Do outro lado da praça é Incêndio,
e ninguém lembra dos que têm fome e sede 
de Justiça, parece Mesmo que o gilmar mendes
despauterou todo asteróide em Contrário:

êi vai passar na avenida 
o ditirambo das últimas árvores bêbadas 
sem as matinas da igreja da geremário,
inadianta anoitecer Rápido_________

dispois da fuga do rei
eles eunúcuros armaram tenda no eirado
e não existe maria da penha
que salve as concubinas agora à mercê 
do general filismino parido pelo zepelin
e MAIS:

faltam galopes de pianos nos prados
e os jardins desvoam sem comando 
pelos oito mil quilômetros de costa,

não vai ter crisma, nem meninas com laço
de fita, nem flor no olho,
isso porque no planalto 
a pasta rosa é toda um CU sem umbigo_________

o que ele canavial e mais as Vergas do mar
nunca jamais saberão é que nos duros da gema 
este país anda gigante e correndo 
prêles gramachos da História.

sexta-feira, 14 de abril de 2017

Um conto sobre trigais e cores vestidas de Ontem(Fandango à mó de 'celências. Para Luciana Moraes)

Daqui de dentro o sol 
é pouco e não vigem mais das paredes
anjos-fêmeas a apontar seus braços em cento e nove direções possíveis_______

e eu não perderia as cores principais
e nem dos trigais a estrada deixaria de bacorejar uns cóses de Última Saída:
viver seriam caninderés de quadros 
que meus meninos pintaram pra bendizer o avô - se OUTRO tivesse sido o pai mostrado por ele ao desbastar a
grã-caverna das Solitudes_________

daqui de dentro os sóis não mais Brincácia de orabelés, agora vejo apenas 
as nuvens dum protopróximo Inverno
que os tordos trazem nos ombros
e no vozerio de pós-infâncias e cristais de cirandas, agora cores espalharadas
no chão da casa das paredes sem Roupa.

Desdouro(Sem torniquetes. À memória de Mário de Sá-Carneiro. Para Melissa Cathaldo)

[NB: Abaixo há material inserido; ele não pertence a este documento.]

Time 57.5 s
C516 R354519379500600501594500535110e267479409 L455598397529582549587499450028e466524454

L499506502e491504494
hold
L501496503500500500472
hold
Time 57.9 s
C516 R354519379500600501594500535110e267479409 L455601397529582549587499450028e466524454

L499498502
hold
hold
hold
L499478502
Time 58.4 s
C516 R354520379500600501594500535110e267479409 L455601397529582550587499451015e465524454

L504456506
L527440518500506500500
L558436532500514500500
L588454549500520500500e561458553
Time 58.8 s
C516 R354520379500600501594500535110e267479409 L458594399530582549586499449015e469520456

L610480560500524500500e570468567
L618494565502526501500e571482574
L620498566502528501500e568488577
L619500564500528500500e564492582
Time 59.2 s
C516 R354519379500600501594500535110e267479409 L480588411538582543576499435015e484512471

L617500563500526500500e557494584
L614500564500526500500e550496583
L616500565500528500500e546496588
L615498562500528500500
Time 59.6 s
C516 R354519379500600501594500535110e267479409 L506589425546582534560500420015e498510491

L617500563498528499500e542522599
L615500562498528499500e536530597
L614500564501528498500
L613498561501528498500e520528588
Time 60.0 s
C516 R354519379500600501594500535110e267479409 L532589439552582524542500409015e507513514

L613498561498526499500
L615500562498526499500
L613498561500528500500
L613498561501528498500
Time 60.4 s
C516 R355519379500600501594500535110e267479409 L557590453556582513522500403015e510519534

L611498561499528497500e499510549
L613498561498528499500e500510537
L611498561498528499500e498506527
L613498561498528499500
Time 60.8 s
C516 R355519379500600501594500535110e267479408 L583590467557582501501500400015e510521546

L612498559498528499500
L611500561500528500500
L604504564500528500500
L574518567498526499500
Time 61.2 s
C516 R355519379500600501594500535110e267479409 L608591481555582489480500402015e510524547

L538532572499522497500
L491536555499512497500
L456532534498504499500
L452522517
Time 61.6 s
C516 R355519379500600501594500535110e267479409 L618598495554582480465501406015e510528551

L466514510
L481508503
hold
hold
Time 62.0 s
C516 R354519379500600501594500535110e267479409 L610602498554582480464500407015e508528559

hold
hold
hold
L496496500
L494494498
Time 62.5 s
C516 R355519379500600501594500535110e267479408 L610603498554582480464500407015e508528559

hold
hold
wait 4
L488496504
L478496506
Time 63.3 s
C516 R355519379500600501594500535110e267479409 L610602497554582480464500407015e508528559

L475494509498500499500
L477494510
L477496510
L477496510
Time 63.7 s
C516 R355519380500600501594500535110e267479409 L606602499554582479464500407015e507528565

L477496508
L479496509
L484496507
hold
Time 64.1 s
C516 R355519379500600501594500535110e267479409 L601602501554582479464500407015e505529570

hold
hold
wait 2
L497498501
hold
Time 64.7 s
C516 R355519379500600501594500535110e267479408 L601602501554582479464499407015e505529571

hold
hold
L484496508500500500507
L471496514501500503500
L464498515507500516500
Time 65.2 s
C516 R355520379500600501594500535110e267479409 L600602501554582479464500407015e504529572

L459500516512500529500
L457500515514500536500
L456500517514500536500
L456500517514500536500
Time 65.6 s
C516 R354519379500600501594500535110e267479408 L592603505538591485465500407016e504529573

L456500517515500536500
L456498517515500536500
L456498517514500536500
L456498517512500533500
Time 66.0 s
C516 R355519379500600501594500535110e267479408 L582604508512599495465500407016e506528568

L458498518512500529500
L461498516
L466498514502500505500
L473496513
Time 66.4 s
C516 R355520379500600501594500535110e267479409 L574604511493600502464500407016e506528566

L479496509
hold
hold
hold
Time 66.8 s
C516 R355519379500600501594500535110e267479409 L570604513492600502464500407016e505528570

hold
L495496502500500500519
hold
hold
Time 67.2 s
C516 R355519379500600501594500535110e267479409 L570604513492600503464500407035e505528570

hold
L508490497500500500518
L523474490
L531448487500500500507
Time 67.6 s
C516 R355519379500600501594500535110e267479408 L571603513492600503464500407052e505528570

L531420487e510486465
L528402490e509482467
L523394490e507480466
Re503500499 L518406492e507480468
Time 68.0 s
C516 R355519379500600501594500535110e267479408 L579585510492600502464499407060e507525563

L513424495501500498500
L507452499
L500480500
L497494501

"Aquele que não tem como chorar com alguém é MALDITO"(grafito num muro qualquer de Jacarepaguá)

Às margens dos rios de babilônia
desvisto o que não é delírio, nem fruto 
do último x-tudo comido às quatro da manhã 
no podrão da Lapa_________

chuva Mara naquele ita(número Trézimo).
Rios têm cinquenta mil dentes 
de por inveja no fio das lâminas que Madame Satã
guardava preles mal-concertados.

O cântaro virou cascalho e mesmo ela fonte
é manchetê d'anteontem. Sem carnegão,
sem móres
convalescenças.

"Às margens dos rios de babilônia" Inexiste
aeroporto em frente.
Não há família se despedindo. Não há Paris - nem no ano 2000 nem NUNCA - muuuito ao contrário, reverso
de um revirado à solta aos galopes,
paredes Nuas__________

'stão todos(família) nos amarélios do pulcro álburum,
unissonamente a me chamar pra mode
tomar assento.

Rabisco de Oganindés(Dedicado ao Túlio Cecí Villaça)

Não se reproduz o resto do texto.